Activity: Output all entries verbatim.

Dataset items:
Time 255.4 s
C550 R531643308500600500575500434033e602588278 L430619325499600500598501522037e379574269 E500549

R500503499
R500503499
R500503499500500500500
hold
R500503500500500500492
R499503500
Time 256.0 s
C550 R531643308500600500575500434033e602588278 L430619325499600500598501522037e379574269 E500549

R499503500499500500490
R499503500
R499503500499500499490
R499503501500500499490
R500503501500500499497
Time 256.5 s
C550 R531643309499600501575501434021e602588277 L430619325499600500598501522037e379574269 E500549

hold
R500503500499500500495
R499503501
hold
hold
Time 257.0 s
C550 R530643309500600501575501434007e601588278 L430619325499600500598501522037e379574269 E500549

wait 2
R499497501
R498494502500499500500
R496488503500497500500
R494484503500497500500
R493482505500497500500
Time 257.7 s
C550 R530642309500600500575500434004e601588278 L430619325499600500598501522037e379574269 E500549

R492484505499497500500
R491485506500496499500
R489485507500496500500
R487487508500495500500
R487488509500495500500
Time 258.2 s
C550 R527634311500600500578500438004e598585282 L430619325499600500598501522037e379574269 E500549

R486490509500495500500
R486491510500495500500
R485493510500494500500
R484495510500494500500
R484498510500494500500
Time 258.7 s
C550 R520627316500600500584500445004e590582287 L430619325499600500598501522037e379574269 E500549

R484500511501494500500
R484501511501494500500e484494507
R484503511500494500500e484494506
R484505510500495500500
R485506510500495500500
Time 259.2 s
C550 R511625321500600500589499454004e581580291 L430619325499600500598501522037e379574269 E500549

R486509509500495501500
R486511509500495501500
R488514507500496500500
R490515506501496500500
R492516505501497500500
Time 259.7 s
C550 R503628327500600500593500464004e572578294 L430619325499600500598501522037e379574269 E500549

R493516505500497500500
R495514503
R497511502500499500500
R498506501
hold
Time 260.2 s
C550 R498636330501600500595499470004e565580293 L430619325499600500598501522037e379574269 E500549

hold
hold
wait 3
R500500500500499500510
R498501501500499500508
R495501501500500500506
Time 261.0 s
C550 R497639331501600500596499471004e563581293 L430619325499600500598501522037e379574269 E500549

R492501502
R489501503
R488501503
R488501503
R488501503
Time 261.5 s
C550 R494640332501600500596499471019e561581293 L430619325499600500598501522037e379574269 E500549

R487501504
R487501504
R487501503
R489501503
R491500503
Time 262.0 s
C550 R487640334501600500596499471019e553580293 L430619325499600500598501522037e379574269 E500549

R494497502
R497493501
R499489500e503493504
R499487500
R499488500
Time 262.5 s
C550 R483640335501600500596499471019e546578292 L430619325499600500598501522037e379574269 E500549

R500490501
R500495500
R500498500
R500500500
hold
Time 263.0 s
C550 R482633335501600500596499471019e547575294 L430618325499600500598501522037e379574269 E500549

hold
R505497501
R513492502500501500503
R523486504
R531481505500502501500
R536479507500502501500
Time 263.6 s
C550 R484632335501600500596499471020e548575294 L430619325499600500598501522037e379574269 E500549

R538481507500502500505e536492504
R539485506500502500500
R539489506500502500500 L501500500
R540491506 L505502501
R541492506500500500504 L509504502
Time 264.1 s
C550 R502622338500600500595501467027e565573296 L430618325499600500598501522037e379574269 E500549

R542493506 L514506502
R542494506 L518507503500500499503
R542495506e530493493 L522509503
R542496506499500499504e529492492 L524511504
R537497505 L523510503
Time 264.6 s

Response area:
Time 255.4 s
C550 R531643308500600500575500434033e602588278 L430619325499600500598501522037e379574269 E500549

R500503499
R500503499
R500503499500500500500
hold
R500503500500500500492
R499503500
Time 256.0 s
C550 R531643308500600500575500434033e602588278 L430619325499600500598501522037e379574269 E500549

R499503500499500500490
R499503500
R499503500499500499490
R499503501500500499490
R500503501500500499497
Time 256.5 s
C550 R531643309499600501575501434021e602588277 L430619325499600500598501522037e379574269 E500549

hold
R500503500499500500495
R499503501
hold
hold
Time 257.0 s
C550 R530643309500600501575501434007e601588278 L430619325499600500598501522037e379574269 E500549

wait 2
R499497501
R498494502500499500500
R496488503500497500500
R494484503500497500500
R493482505500497500500
Time 257.7 s
C550 R530642309500600500575500434004e601588278 L430619325499600500598501522037e379574269 E500549

R492484505499497500500
R491485506500496499500
R489485507500496500500
R487487508500495500500
R487488509500495500500
Time 258.2 s
C550 R527634311500600500578500438004e598585282 L430619325499600500598501522037e379574269 E500549

R486490509500495500500
R486491510500495500500
R485493510500494500500
R484495510500494500500
R484498510500494500500
Time 258.7 s
C550 R520627316500600500584500445004e590582287 L430619325499600500598501522037e379574269 E500549

R484500511501494500500
R484501511501494500500e484494507
R484503511500494500500e484494506
R484505510500495500500
R485506510500495500500
Time 259.2 s
C550 R511625321500600500589499454004e581580291 L430619325499600500598501522037e379574269 E500549

R486509509500495501500
R486511509500495501500
R488514507500496500500
R490515506501496500500
R492516505501497500500
Time 259.7 s
C550 R503628327500600500593500464004e572578294 L430619325499600500598501522037e379574269 E500549

R493516505500497500500
R495514503
R497511502500499500500
R498506501
hold
Time 260.2 s
C550 R498636330501600500595499470004e565580293 L430619325499600500598501522037e379574269 E500549

hold
hold
wait 3
R500500500500499500510
R498501501500499500508
R495501501500500500506
Time 261.0 s
C550 R497639331501600500596499471004e563581293 L430619325499600500598501522037e379574269 E500549

R492501502
R489501503
R488501503
R488501503
R488501503
Time 261.5 s
C550 R494640332501600500596499471019e561581293 L430619325499600500598501522037e379574269 E500549

R487501504
R487501504
R487501503
R489501503
R491500503
Time 262.0 s
C550 R487640334501600500596499471019e553580293 L430619325499600500598501522037e379574269 E500549

R494497502
R497493501
R499489500e503493504
R499487500
R499488500
Time 262.5 s
C550 R483640335501600500596499471019e546578292 L430619325499600500598501522037e379574269 E500549

R500490501
R500495500
R500498500
R500500500
hold
Time 263.0 s
C550 R482633335501600500596499471019e547575294 L430618325499600500598501522037e379574269 E500549

hold
R505497501
R513492502500501500503
R523486504
R531481505500502501500
R536479507500502501500
Time 263.6 s
C550 R484632335501600500596499471020e548575294 L430619325499600500598501522037e379574269 E500549

R538481507500502500505e536492504
R539485506500502500500
R539489506500502500500 L501500500
R540491506 L505502501
R541492506500500500504 L509504502
Time 264.1 s
C550 R502622338500600500595501467027e565573296 L430618325499600500598501522037e379574269 E500549

R542493506 L514506502
R542494506 L518507503500500499503
R542495506e530493493 L522509503
R542496506499500499504e529492492 L524511504
R537497505 L523510503
Time 264.6 s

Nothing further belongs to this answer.